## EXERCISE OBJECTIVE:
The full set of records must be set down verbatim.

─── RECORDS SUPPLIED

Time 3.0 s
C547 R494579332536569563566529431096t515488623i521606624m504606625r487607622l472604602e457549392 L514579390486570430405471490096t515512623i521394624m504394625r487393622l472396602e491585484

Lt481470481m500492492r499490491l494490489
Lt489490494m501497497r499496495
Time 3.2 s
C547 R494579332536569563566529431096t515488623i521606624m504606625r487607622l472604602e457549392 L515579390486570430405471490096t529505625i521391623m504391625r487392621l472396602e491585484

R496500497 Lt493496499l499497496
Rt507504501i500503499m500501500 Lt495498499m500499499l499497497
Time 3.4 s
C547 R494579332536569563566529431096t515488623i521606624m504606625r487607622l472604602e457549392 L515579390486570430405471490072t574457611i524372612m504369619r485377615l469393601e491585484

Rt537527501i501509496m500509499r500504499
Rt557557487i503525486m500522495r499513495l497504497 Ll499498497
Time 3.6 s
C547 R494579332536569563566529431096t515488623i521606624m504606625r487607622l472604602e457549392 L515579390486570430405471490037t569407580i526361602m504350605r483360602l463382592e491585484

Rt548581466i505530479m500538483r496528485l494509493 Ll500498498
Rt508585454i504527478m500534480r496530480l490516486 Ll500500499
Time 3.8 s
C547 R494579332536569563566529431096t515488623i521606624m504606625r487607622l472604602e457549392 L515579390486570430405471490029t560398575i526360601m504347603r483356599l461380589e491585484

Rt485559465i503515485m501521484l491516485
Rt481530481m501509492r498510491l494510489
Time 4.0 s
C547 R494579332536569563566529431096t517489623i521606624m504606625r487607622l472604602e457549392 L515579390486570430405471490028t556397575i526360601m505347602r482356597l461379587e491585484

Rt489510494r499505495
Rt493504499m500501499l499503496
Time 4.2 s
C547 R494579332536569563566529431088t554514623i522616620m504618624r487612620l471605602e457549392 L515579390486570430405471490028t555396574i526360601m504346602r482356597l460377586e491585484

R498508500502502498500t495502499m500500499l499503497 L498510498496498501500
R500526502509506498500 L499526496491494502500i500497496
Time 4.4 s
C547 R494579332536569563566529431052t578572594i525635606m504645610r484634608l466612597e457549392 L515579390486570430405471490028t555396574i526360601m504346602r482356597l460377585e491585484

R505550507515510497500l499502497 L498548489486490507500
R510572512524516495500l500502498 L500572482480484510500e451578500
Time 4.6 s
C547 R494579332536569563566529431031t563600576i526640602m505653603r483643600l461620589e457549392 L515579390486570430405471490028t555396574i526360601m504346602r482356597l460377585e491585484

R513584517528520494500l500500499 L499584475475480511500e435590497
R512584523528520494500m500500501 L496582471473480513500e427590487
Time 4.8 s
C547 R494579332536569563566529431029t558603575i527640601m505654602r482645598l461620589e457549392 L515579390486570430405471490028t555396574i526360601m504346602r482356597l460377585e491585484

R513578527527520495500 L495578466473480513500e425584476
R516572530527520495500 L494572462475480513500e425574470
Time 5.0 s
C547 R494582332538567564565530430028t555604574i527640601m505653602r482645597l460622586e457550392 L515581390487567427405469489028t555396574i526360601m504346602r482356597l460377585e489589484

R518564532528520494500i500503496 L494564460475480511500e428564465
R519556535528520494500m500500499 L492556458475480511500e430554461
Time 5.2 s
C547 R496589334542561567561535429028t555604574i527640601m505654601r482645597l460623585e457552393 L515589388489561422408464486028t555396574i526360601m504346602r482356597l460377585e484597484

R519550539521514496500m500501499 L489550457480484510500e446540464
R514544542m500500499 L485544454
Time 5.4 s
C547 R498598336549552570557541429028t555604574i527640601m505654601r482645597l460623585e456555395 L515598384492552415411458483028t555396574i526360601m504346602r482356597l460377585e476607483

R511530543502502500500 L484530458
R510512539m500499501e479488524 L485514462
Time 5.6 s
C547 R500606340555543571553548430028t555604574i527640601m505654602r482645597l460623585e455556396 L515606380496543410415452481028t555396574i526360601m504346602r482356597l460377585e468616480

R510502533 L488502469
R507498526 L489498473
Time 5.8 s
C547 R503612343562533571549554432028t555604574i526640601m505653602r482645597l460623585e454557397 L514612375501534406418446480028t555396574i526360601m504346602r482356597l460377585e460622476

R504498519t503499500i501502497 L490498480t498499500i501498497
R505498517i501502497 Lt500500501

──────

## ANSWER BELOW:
Time 3.0 s
C547 R494579332536569563566529431096t515488623i521606624m504606625r487607622l472604602e457549392 L514579390486570430405471490096t515512623i521394624m504394625r487393622l472396602e491585484

Lt481470481m500492492r499490491l494490489
Lt489490494m501497497r499496495
Time 3.2 s
C547 R494579332536569563566529431096t515488623i521606624m504606625r487607622l472604602e457549392 L515579390486570430405471490096t529505625i521391623m504391625r487392621l472396602e491585484

R496500497 Lt493496499l499497496
Rt507504501i500503499m500501500 Lt495498499m500499499l499497497
Time 3.4 s
C547 R494579332536569563566529431096t515488623i521606624m504606625r487607622l472604602e457549392 L515579390486570430405471490072t574457611i524372612m504369619r485377615l469393601e491585484

Rt537527501i501509496m500509499r500504499
Rt557557487i503525486m500522495r499513495l497504497 Ll499498497
Time 3.6 s
C547 R494579332536569563566529431096t515488623i521606624m504606625r487607622l472604602e457549392 L515579390486570430405471490037t569407580i526361602m504350605r483360602l463382592e491585484

Rt548581466i505530479m500538483r496528485l494509493 Ll500498498
Rt508585454i504527478m500534480r496530480l490516486 Ll500500499
Time 3.8 s
C547 R494579332536569563566529431096t515488623i521606624m504606625r487607622l472604602e457549392 L515579390486570430405471490029t560398575i526360601m504347603r483356599l461380589e491585484

Rt485559465i503515485m501521484l491516485
Rt481530481m501509492r498510491l494510489
Time 4.0 s
C547 R494579332536569563566529431096t517489623i521606624m504606625r487607622l472604602e457549392 L515579390486570430405471490028t556397575i526360601m505347602r482356597l461379587e491585484

Rt489510494r499505495
Rt493504499m500501499l499503496
Time 4.2 s
C547 R494579332536569563566529431088t554514623i522616620m504618624r487612620l471605602e457549392 L515579390486570430405471490028t555396574i526360601m504346602r482356597l460377586e491585484

R498508500502502498500t495502499m500500499l499503497 L498510498496498501500
R500526502509506498500 L499526496491494502500i500497496
Time 4.4 s
C547 R494579332536569563566529431052t578572594i525635606m504645610r484634608l466612597e457549392 L515579390486570430405471490028t555396574i526360601m504346602r482356597l460377585e491585484

R505550507515510497500l499502497 L498548489486490507500
R510572512524516495500l500502498 L500572482480484510500e451578500
Time 4.6 s
C547 R494579332536569563566529431031t563600576i526640602m505653603r483643600l461620589e457549392 L515579390486570430405471490028t555396574i526360601m504346602r482356597l460377585e491585484

R513584517528520494500l500500499 L499584475475480511500e435590497
R512584523528520494500m500500501 L496582471473480513500e427590487
Time 4.8 s
C547 R494579332536569563566529431029t558603575i527640601m505654602r482645598l461620589e457549392 L515579390486570430405471490028t555396574i526360601m504346602r482356597l460377585e491585484

R513578527527520495500 L495578466473480513500e425584476
R516572530527520495500 L494572462475480513500e425574470
Time 5.0 s
C547 R494582332538567564565530430028t555604574i527640601m505653602r482645597l460622586e457550392 L515581390487567427405469489028t555396574i526360601m504346602r482356597l460377585e489589484

R518564532528520494500i500503496 L494564460475480511500e428564465
R519556535528520494500m500500499 L492556458475480511500e430554461
Time 5.2 s
C547 R496589334542561567561535429028t555604574i527640601m505654601r482645597l460623585e457552393 L515589388489561422408464486028t555396574i526360601m504346602r482356597l460377585e484597484

R519550539521514496500m500501499 L489550457480484510500e446540464
R514544542m500500499 L485544454
Time 5.4 s
C547 R498598336549552570557541429028t555604574i527640601m505654601r482645597l460623585e456555395 L515598384492552415411458483028t555396574i526360601m504346602r482356597l460377585e476607483

R511530543502502500500 L484530458
R510512539m500499501e479488524 L485514462
Time 5.6 s
C547 R500606340555543571553548430028t555604574i527640601m505654602r482645597l460623585e455556396 L515606380496543410415452481028t555396574i526360601m504346602r482356597l460377585e468616480

R510502533 L488502469
R507498526 L489498473
Time 5.8 s
C547 R503612343562533571549554432028t555604574i526640601m505653602r482645597l460623585e454557397 L514612375501534406418446480028t555396574i526360601m504346602r482356597l460377585e460622476

R504498519t503499500i501502497 L490498480t498499500i501498497
R505498517i501502497 Lt500500501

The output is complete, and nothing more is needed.